子どもを通わせるなら「幼稚園」か「保育園」か 運営側も教育とサービスの間で暗中模索
たとえば、集団活動を取り入れようと思えば、決まった時間に登園することが必要になる。遅れてくれば、子どもはその活動に途中参加となり、十分な教育的効果は望めなくなる。「生活リズムをつけるうえでも決まった時間に登園することは大事なのですが、保護者が夜遅くまで仕事をしているなど、保護者側の生活スタイルに合わせるために子どもの登園時間が10時を過ぎるケースもあります」(菊地事務局長)。
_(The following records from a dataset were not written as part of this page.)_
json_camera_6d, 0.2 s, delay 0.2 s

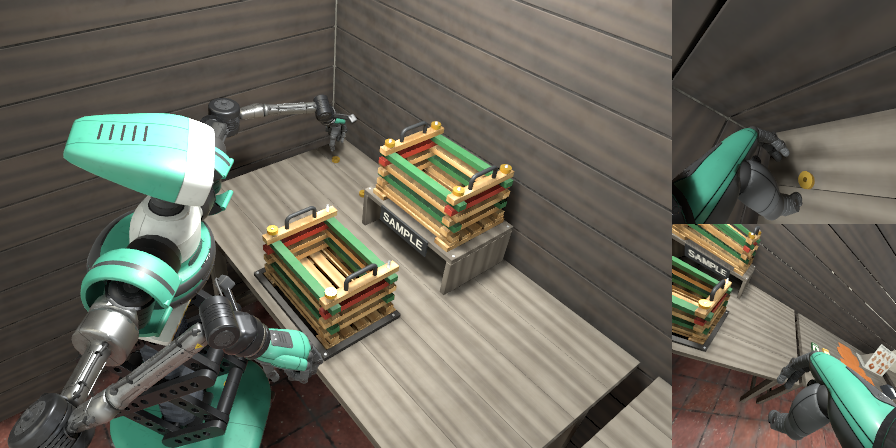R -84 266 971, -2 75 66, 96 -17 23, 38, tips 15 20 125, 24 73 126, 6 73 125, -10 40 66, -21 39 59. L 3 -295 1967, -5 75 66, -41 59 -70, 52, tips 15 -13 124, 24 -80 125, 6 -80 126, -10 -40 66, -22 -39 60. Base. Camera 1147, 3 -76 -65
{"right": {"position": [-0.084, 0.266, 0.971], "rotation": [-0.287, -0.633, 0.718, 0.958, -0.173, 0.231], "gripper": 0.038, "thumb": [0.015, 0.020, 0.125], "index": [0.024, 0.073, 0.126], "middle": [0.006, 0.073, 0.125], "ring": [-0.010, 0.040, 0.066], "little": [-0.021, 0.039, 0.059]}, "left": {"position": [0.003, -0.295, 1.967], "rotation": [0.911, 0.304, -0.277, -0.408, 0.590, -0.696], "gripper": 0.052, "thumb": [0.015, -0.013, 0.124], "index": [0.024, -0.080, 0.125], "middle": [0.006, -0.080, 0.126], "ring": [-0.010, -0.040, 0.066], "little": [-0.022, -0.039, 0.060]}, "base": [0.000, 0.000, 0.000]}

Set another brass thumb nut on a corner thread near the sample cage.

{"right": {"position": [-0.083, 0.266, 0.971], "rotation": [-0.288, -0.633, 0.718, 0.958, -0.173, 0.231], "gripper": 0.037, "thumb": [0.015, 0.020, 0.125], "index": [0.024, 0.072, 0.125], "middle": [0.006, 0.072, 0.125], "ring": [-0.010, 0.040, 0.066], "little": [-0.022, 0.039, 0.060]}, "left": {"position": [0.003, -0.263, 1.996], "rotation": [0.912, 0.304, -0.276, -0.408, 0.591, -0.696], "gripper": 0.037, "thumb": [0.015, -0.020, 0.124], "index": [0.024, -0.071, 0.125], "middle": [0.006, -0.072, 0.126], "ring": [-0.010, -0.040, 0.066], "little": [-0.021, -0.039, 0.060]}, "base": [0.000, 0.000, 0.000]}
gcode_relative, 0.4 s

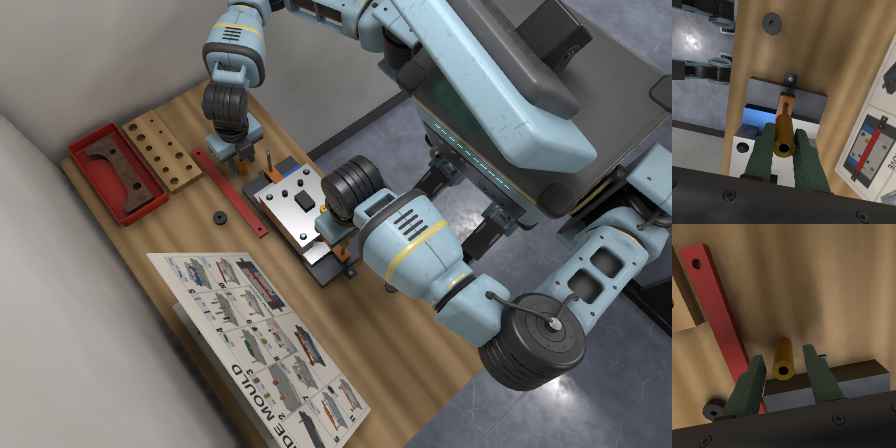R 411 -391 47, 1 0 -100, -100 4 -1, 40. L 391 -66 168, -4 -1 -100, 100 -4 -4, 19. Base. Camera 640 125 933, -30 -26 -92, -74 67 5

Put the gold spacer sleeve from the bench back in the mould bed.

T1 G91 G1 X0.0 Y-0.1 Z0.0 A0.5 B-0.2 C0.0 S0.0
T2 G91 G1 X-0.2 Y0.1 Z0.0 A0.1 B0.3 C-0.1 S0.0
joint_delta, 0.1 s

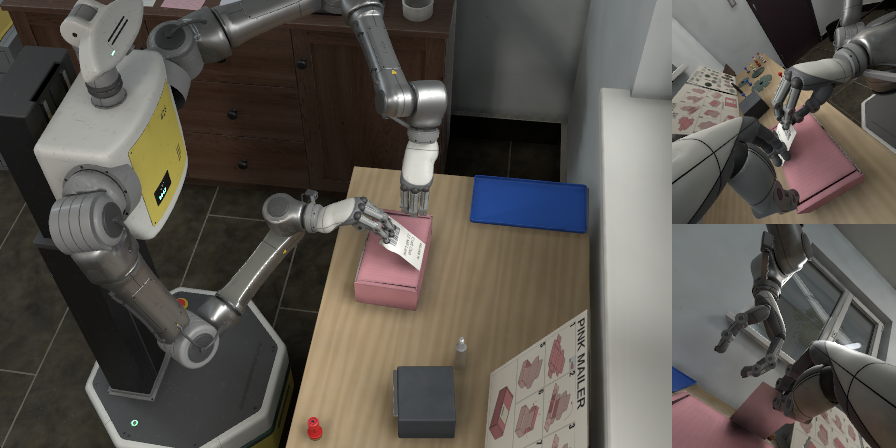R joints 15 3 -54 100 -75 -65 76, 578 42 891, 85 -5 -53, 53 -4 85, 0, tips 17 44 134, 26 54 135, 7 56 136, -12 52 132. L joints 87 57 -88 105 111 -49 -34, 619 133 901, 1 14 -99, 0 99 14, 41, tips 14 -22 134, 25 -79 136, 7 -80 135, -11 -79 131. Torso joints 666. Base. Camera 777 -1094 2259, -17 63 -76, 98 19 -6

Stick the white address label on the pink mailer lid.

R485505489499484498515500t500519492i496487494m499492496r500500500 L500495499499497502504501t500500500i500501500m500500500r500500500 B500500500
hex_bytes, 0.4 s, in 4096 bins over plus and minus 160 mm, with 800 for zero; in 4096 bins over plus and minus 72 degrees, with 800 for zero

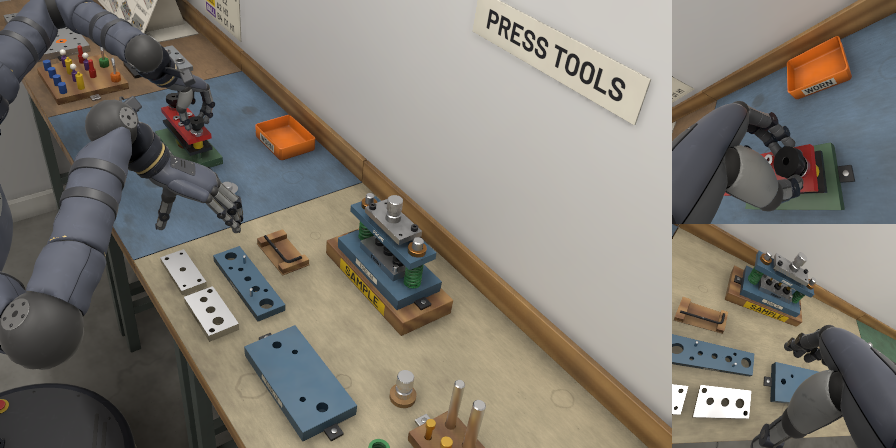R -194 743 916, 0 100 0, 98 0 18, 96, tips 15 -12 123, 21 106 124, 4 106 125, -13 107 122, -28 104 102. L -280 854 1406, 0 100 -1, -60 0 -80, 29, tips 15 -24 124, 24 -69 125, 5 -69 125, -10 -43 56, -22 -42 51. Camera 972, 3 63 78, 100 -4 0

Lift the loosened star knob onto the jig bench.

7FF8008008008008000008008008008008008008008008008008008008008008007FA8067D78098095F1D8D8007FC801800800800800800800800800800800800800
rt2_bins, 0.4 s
保護者から「保育サービスなのだから、親の利便性をいちばんに考えるべきだろう」と言われることもある。はたして福祉は「サービス」なのか。幼児教育と保育のベストバランスを保つにはどのような道があるのか、暗中模索が続いているという。
幼保一元化でもニーズに応えられない
幼稚園と保育園――。就学前教育・保育を行う施設の境界がこれだけあいまいになってきているにもかかわらず、その所管や給付構造が二分されている状況は特異だ。そのため、これら2つの施設の一元化を図ろうとする政策については、1990年代後半からすでに本格的な議論が進められてきた。
2015年4月に始まった子ども・子育て支援新制度では、幼稚園と保育園の機能を併せ持った「認定こども園」の普及が大きな柱となっている。両親の就業状況にかかわらず子どもを預けることができ、増加の一途をたどる待機児童の受け皿としても期待されている。新制度の施行とともに、認定こども園の数は全国で2836(15年4月時点)と前年から倍増。普及が進むとみられた。
ところが、だ。幼稚園と保育園の“いいとこ取り”に見える認定こども園でも、実は拾いきれないニーズが多くあった。新制度下の認定こども園では、長時間保育を利用する場合は市区町村から保育の必要性に関する認定を受けなければならなくない。これまで、幼稚園の預かり保育を頼りに在宅勤務やフリーランスなどで働いていた家庭でも、その認定が受けられない可能性が出てくる。また、たとえば在園中に母親がフルタイムで働き始めて長時間保育が必要になった場合、あらためて市区町村から保育の必要性に関する認定を受け、待機児童の列に並ばなければならない。
清瀬ゆりかご幼稚園の内野氏は「今後も特に都市部では、認定こども園に移行する幼稚園は増えないのではないか」と推測する。「認定こども園を増やすよりも、幼稚園による預かり保育の充実や、3歳になった月から入園できる満3歳児保育を実施する幼稚園を増やすほうが現実的だと思います」。
子育て世帯のニーズは多様化している。最近では、0~2歳児向けにプリスクールを設置する幼稚園も増えており、人気も高まっている。「フルタイム共働きだから保育所」「専業主婦家庭だから家庭保育の後に幼稚園」という硬直化したイメージにとらわれていては、時代の波に対応できないことだけは確かなようだ。